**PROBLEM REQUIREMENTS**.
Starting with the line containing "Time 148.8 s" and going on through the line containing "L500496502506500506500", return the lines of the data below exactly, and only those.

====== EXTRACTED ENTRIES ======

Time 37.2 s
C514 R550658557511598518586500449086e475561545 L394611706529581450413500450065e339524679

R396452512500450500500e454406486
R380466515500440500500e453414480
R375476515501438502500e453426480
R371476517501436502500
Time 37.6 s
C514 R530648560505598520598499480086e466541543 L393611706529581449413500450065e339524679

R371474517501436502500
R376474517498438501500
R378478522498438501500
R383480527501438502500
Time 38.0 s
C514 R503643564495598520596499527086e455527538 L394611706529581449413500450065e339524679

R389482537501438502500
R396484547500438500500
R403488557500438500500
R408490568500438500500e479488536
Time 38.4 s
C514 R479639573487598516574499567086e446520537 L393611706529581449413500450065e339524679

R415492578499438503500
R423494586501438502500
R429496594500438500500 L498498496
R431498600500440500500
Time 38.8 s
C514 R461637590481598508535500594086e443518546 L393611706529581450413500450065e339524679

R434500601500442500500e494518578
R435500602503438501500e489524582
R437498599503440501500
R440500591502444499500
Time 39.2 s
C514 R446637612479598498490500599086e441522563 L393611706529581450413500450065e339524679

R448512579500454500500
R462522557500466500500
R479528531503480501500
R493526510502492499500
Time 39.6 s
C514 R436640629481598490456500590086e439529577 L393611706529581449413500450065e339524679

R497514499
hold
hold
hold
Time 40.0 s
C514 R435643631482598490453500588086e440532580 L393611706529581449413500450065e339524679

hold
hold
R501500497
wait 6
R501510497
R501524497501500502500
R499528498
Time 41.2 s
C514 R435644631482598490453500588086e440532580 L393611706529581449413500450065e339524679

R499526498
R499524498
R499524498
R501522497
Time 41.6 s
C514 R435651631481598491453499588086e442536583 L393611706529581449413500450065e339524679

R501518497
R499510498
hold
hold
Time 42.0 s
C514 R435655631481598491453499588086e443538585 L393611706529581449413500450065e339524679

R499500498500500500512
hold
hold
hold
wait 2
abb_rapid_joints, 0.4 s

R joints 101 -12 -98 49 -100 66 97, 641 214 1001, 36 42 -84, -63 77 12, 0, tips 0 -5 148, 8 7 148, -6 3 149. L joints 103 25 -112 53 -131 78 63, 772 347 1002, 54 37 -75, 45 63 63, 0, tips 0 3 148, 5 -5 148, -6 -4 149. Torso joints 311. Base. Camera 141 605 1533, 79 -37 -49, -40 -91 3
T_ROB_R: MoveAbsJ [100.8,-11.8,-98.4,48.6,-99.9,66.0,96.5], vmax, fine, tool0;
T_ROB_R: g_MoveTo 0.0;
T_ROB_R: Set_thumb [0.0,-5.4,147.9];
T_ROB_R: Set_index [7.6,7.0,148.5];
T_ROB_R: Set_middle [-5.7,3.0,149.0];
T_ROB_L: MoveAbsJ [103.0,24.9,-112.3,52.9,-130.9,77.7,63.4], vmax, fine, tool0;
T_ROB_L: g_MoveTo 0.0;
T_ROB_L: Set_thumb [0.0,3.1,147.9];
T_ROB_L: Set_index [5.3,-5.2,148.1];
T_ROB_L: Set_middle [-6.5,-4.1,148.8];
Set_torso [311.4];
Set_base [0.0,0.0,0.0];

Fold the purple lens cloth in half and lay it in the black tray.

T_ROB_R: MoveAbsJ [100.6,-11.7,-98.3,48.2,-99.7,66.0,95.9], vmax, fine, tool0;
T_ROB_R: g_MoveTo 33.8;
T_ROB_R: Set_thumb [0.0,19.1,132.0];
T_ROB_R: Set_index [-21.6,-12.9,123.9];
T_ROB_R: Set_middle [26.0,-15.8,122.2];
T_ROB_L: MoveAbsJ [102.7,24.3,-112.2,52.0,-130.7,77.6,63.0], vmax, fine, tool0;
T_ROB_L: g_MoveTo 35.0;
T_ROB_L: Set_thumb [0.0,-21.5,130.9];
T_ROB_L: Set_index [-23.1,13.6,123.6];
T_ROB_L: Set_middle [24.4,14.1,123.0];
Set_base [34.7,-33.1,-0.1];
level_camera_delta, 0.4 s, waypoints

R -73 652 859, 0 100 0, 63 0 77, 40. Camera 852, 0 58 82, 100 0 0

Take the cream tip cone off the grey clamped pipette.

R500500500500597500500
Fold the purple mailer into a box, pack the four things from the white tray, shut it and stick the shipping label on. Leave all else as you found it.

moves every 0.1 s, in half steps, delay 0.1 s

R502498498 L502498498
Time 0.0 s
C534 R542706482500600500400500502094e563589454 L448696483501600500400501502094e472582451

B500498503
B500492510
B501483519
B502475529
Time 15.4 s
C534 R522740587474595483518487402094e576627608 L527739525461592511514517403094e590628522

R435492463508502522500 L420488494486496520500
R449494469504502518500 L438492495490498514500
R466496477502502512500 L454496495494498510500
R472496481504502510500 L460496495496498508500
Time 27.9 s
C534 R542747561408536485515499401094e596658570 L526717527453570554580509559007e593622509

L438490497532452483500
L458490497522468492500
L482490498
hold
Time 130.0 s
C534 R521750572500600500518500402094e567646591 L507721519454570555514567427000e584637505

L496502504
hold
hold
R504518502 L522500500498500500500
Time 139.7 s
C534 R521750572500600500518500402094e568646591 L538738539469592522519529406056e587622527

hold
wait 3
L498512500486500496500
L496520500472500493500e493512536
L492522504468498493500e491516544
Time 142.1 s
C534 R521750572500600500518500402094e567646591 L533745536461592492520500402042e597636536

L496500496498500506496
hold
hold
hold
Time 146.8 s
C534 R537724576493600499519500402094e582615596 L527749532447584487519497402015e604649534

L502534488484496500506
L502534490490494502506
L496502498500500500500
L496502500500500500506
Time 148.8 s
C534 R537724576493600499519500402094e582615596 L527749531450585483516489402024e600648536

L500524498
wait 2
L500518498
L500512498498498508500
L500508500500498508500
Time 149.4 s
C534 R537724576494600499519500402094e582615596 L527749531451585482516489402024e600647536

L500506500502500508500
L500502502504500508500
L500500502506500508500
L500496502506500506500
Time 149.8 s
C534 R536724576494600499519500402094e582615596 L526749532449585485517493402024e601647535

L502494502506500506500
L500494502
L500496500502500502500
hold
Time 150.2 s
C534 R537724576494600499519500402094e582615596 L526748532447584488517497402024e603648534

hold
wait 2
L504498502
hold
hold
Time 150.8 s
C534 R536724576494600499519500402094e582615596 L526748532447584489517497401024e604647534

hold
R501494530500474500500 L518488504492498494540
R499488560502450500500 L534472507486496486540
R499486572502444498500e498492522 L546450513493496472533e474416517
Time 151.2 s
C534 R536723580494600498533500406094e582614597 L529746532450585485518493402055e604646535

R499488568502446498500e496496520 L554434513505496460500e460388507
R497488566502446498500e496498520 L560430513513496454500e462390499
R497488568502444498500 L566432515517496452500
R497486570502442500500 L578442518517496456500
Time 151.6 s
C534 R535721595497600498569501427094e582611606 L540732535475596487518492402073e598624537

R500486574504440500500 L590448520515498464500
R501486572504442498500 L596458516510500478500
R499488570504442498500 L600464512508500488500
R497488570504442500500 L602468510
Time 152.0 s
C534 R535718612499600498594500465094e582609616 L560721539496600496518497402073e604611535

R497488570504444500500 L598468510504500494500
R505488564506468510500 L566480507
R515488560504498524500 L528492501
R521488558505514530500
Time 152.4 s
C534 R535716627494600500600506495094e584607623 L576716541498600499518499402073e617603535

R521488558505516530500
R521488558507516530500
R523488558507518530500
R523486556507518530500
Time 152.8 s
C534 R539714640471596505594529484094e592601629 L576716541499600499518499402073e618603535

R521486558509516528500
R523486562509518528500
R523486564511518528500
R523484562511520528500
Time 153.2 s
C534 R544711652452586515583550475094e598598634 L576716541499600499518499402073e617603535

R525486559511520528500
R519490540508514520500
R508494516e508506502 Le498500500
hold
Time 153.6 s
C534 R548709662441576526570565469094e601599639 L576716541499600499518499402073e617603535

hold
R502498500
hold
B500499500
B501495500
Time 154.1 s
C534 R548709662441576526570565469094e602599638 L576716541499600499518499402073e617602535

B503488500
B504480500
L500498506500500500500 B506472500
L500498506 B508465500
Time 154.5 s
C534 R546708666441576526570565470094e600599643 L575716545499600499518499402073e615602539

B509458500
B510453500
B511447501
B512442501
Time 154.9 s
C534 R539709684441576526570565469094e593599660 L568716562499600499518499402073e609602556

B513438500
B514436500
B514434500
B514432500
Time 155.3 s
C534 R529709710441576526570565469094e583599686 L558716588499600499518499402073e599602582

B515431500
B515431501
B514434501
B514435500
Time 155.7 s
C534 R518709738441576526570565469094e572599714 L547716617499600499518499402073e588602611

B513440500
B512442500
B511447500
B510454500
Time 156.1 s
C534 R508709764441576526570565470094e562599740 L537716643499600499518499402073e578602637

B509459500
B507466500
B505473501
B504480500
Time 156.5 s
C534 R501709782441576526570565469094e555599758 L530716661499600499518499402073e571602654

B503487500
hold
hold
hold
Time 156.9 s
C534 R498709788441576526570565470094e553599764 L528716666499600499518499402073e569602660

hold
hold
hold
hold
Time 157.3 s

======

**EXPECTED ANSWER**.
Time 148.8 s
C534 R537724576493600499519500402094e582615596 L527749531450585483516489402024e600648536

L500524498
wait 2
L500518498
L500512498498498508500
L500508500500498508500
Time 149.4 s
C534 R537724576494600499519500402094e582615596 L527749531451585482516489402024e600647536

L500506500502500508500
L500502502504500508500
L500500502506500508500
L500496502506500506500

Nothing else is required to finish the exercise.